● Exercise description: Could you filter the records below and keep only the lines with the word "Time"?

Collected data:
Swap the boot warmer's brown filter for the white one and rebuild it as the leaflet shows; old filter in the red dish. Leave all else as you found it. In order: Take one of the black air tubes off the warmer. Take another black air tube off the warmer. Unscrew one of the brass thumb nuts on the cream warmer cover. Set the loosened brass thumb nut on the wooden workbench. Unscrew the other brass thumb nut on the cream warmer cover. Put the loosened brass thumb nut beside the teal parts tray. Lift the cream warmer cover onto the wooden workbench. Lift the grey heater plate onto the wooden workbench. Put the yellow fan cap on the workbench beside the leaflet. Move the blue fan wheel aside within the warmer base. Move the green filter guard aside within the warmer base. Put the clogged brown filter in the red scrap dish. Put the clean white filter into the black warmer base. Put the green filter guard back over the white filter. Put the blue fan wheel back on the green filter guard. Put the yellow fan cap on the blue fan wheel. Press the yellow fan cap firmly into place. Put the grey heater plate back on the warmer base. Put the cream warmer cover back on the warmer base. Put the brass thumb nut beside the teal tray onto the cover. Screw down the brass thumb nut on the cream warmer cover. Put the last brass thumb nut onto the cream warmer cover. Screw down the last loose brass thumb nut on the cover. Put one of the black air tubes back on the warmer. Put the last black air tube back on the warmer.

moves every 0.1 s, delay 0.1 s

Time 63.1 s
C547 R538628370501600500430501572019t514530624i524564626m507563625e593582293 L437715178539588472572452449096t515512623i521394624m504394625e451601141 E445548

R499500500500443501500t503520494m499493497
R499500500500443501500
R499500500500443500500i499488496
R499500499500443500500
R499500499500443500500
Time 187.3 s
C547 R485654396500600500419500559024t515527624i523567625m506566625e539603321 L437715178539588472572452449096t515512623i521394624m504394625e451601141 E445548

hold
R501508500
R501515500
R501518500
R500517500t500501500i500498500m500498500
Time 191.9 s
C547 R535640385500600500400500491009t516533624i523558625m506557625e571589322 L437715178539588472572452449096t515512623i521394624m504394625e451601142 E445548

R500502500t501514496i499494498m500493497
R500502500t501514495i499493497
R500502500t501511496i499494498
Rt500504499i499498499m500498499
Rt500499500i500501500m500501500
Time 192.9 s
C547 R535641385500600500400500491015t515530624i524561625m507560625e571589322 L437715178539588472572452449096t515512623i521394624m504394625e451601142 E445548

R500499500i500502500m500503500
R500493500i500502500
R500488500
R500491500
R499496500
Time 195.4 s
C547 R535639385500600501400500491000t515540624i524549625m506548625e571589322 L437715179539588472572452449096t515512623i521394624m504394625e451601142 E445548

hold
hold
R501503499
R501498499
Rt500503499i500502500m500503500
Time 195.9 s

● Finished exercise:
Time 63.1 s
Time 187.3 s
Time 191.9 s
Time 192.9 s
Time 195.4 s
Time 195.9 s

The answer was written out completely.